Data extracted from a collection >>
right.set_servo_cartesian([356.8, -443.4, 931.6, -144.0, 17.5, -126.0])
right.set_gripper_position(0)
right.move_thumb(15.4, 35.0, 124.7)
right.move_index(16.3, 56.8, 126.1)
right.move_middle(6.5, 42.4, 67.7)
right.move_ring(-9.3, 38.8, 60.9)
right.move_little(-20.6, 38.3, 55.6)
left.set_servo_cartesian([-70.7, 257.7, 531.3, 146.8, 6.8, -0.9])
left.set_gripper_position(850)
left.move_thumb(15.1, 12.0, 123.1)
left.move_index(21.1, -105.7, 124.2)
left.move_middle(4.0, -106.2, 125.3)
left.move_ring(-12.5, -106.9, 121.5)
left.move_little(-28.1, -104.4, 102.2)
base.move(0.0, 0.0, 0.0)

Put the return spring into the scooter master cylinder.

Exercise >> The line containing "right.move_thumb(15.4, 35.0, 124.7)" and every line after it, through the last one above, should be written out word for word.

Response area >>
right.move_thumb(15.4, 35.0, 124.7)
right.move_index(16.3, 56.8, 126.1)
right.move_middle(6.5, 42.4, 67.7)
right.move_ring(-9.3, 38.8, 60.9)
right.move_little(-20.6, 38.3, 55.6)
left.set_servo_cartesian([-70.7, 257.7, 531.3, 146.8, 6.8, -0.9])
left.set_gripper_position(850)
left.move_thumb(15.1, 12.0, 123.1)
left.move_index(21.1, -105.7, 124.2)
left.move_middle(4.0, -106.2, 125.3)
left.move_ring(-12.5, -106.9, 121.5)
left.move_little(-28.1, -104.4, 102.2)
base.move(0.0, 0.0, 0.0)

Put the return spring into the scooter master cylinder.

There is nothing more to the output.